You see, we have these, these baggage, we have these, these, these baggage in our life
and we have these things that we feel like we have to carry around and we have these
things that we think this is just who I am. This is just a part of me and I just have
to figure out how to deal with them and we all have that stuff. That's just not for one
or two people here. We have all of the stuff and what I want you to see is that you must
drop those bags. If they have been covered by grace, since you have been covered by grace,
a costly grace that Jesus won on your behalf so that you do not have to carry your past
with you, so that you do not have to have something that you continue to carry around
burdens in your life that you would understand that that has to be put down because your
future depends on it. And here's the thing, I wish that my words just, just telling you
in this moment, maybe you say, that's who I want to be. That's who, how I want to live.
But the problem is you're going to go out these doors and you're going to get bombarded
with a world that looks nothing like the grace of Jesus Christ in the gospel. So I want to
ask you to do this. When you, when you came in, you had a little baggage tag that was
on your program. Could you pull that out? I can't get into your head and say this over
and over when you have those moments of doubt, when you have that moment where you're tempted
to be ungraceful towards something, when you have that moment when you're tempted to bring
your past back into your present and let it affect your future. What I want to do for
you today is to remind you that baggage symbolizes that by that little tag doesn't have to be
the way that you operate. The distinctive reality of the gospel is a grace that covers
everything and Jesus has bought that for you. So here's what I want to do. There should
be a pen that's attached to that. And I'd like for you to write on that just simply
the word grace. Just write the word grace. And here's what I want you to do. I want
you to be able to put that somewhere because you are going to fall into the trap of thinking
fairness. You're going to fall into the trap of thinking I have to prove it. You're going
to fall into the trap and thinking I'm not good enough. And what I want you to say is
it doesn't have to be that way. I want you to look at that little tag and say it doesn't
have to be that way. That is not the distinguishing factor of Jesus and should not be the distinguishing
factor in my life. And maybe today on the other side you write it under the things that you
want that grace to cover. Maybe things in your past. Maybe relationships in your past. Maybe
things that you just think, ah, yeah, but that's just my issue. Now if you feel uncomfortable
putting that in a public place and having that flipped over side, having stuff that's
that personal, you don't have to write it. But I'd encourage you. Allow that thing when
you see that to remember if Jesus told the woman you're not condemned that had been caught
in adultery, standing there with barely any clothes on just reeking of that moment, Jesus
can deal with all your junk, all your baggage. Let us be people that are marinated in the
grace of the gospel. Let me pray for us. God, help us to understand grace. Help us to understand
this crucial aspect of what it means to live and follow in you. God, let us not be people
that just have this veneer of the gospel, but not the truth of it echoing in our hearts.

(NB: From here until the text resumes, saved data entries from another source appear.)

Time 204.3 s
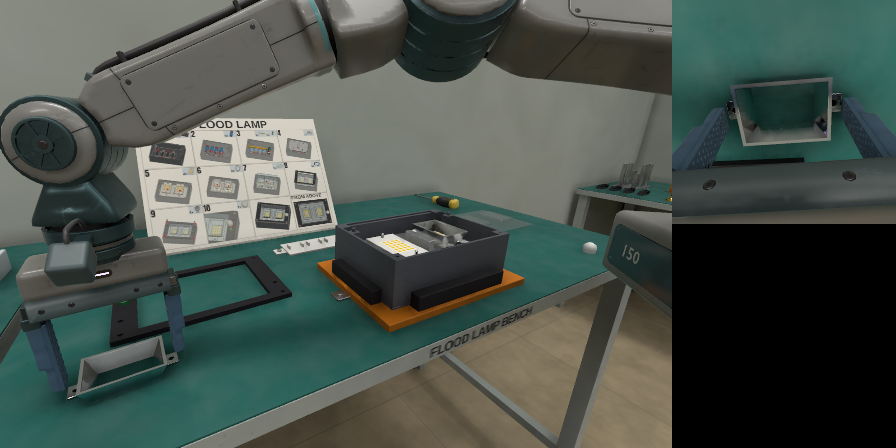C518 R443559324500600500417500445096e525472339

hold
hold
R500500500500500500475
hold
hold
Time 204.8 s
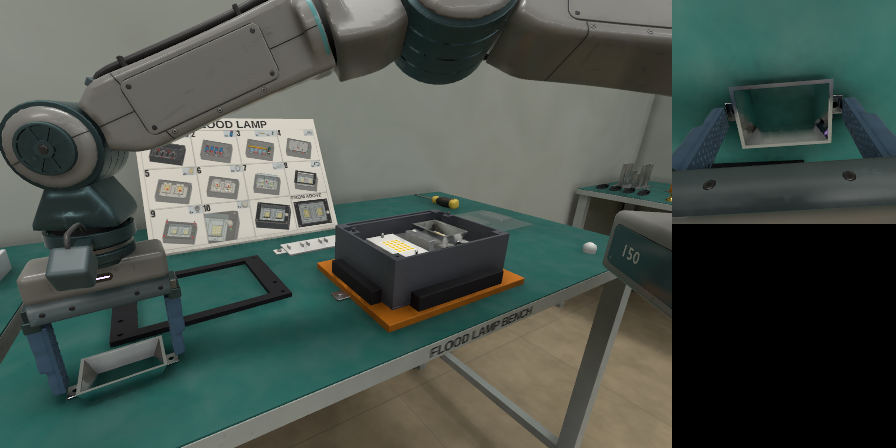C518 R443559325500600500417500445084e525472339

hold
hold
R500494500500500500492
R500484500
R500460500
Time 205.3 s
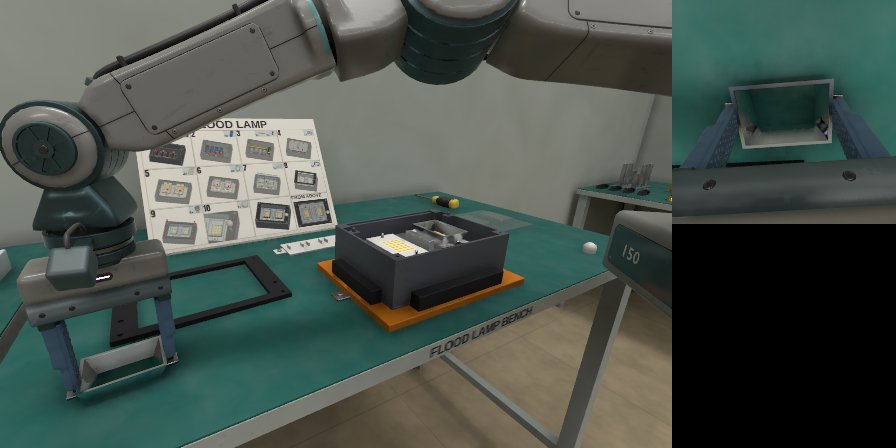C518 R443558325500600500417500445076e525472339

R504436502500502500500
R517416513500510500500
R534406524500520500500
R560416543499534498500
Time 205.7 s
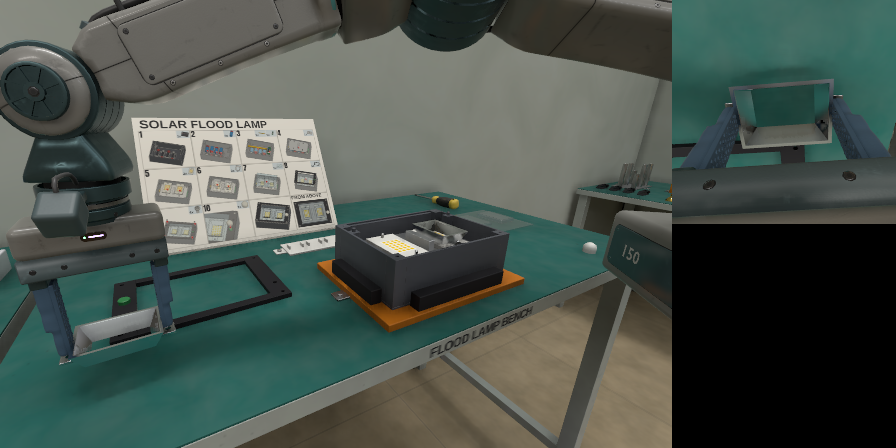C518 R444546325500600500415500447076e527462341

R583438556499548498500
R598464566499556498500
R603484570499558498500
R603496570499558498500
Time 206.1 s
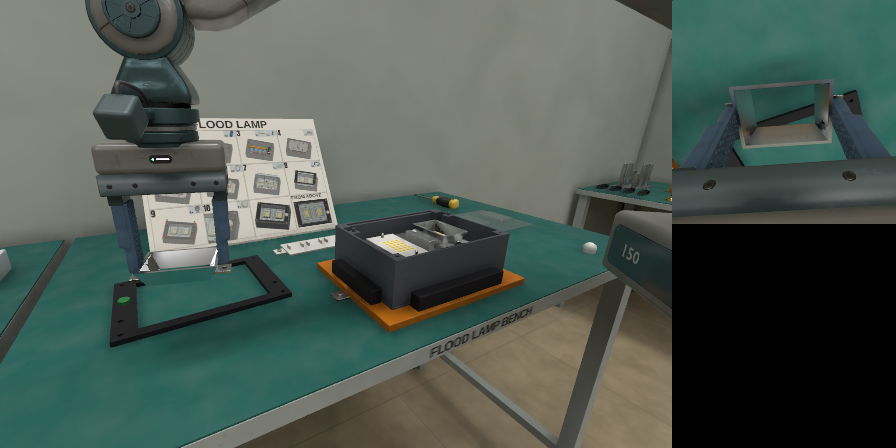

God today, for those who have not dealt gracefully with themselves, I pray that you would help
them to see themselves through the lens of your grace. Lord, that you would bring places
that we have not let grace completely gotten into the core, the nooks and craggies of our
heart. I pray that you would just place that grace in there. Lord, that you would help
us to understand that in a way that just blows our mind. Lord, help us to walk in a relentless
understanding of how gracefully you've treated us in your holy name. Amen.